José Carlos enfatizou que ao apelar à Câmara Municipal mais atenção para se recuperar um galardão importante estava apenas a fazer aquilo para que foi eleito “que é defender a Junta de Freguesia de Avô, com todas as” suas “forças”. “Acabo de ser alvo de um ataque inqualificável por parte do Sr. Vereador do Ambiente e do Turismo da Câmara Municipal e já anunciado candidato do PS à Câmara Municipal, a propósito da perda da distinção como Bandeira Azul da Praia Fluvial de Avô”, continuou, acusando que a Câmara Municipal que foi “tão expedita na reivindicação  própria dos méritos, quando o galardão foi atribuído, também  agora, que a distinção foi perdida, devia focar-se na procura de  soluções, em vez de procurar um bode expiatório e, para isso,  eleger como alvo o seu adversário político na freguesia de Avô”.

O autarca considera que existe uma tentativa de aproveitamento político desta situação. “Tanto mais que as razões pelas quais o galardão é retirado, resultam da má qualidade da água detectada no âmbito das análises efectuadas que, como se sabe, não são responsabilidade da Junta de Freguesia. Essa é uma matéria da exclusiva responsabilidade da Câmara Municipal que, ou tem poder de intervenção, ou não tem e, neste caso, deve exigir intervenção a quem tenha esse poder. Mas nunca à Junta de Freguesia”, acusou.

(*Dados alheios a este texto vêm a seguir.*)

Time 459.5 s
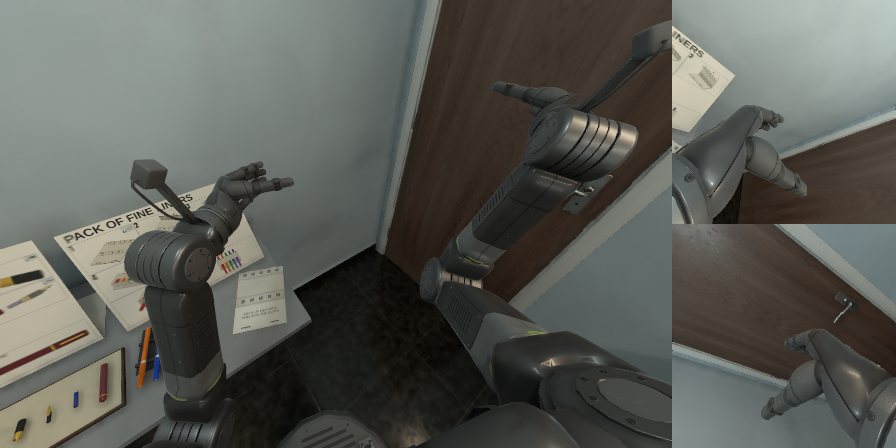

José Carlos considera que a junta deve ser tratada como um parceiro, “que sempre foi e quer continuar a ser, na busca de soluções para os problemas das suas localidades e populações, em vez de ser chamada a conflitos que nunca quis e para os quais não está disponível”.  “Aliás, foi nesse espírito que a Junta de Freguesia fez chegar à Câmara Municipal um ofício, solicitando a intervenção desta na realização de algumas melhorias na Ilha do Picoto, dada a proximidade à época balnear.  E foi só nesse dia da entrega desse pedido, em 19 de Abril, que recebemos, através de uma técnica e não oficialmente, a informação quanto à perda do galardão Bandeira Azul, a qual já era do conhecimento da Câmara Municipal desde 12 de Janeiro”, acusou.

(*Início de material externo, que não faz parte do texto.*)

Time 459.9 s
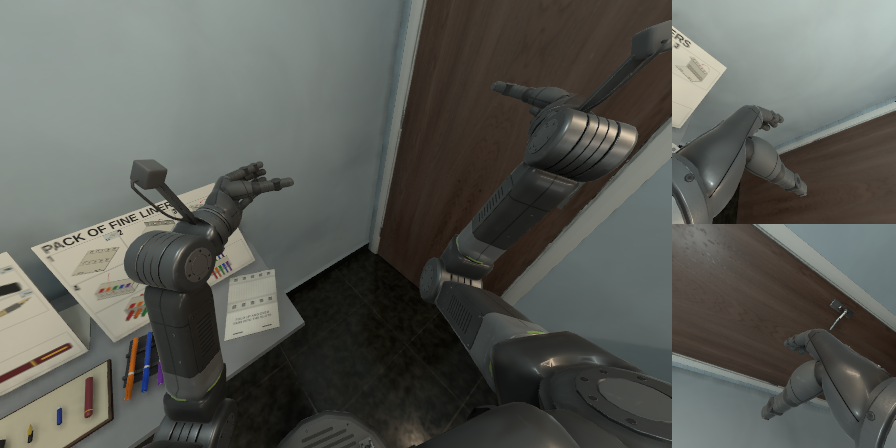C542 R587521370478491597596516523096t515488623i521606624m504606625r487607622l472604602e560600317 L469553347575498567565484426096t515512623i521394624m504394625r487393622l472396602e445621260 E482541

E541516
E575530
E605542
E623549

“Lamentamos que o debate político para as próximas eleições autárquicas se inicie com este nível, quando todos os partidos do espectro democrático têm responsabilidades acrescidas no combate aos extremismos e à intolerância democrática.  É por isso, e para que se reponha a verdade, na sua essência, que insisto em lembrar as palavras que eu proferi sobre este assunto e que foram, simplesmente: ‘Espero que a CM de Oliveira do Hospital tome as medidas necessárias para que no próximo ano a praia volte a ter a Bandeira Azul, naquela que já foi a praia mais acessível do país’”.

O presidente da Junta da Vila de Avô insistiu que de um autarca diligente e atento aos problemas da sua freguesia espera-se exactamente que reivindique junto das entidades responsáveis a tomada das medidas adequadas a cada situação. “Foi simplesmente o que fiz, sem quaisquer referências à qualidade da água e sem pretender atingir quem quer que fosse.  E também disse que a ‘responsabilidade é dos serviços camarários que deveriam ter outra atenção’, retirando ao assunto a politização grosseira que agora o Sr. Vice-Presidente da Câmara lhe quer atribuir, por razões meramente eleitoralistas e reveladoras do desconforto que o assunto lhe causa”, rematou.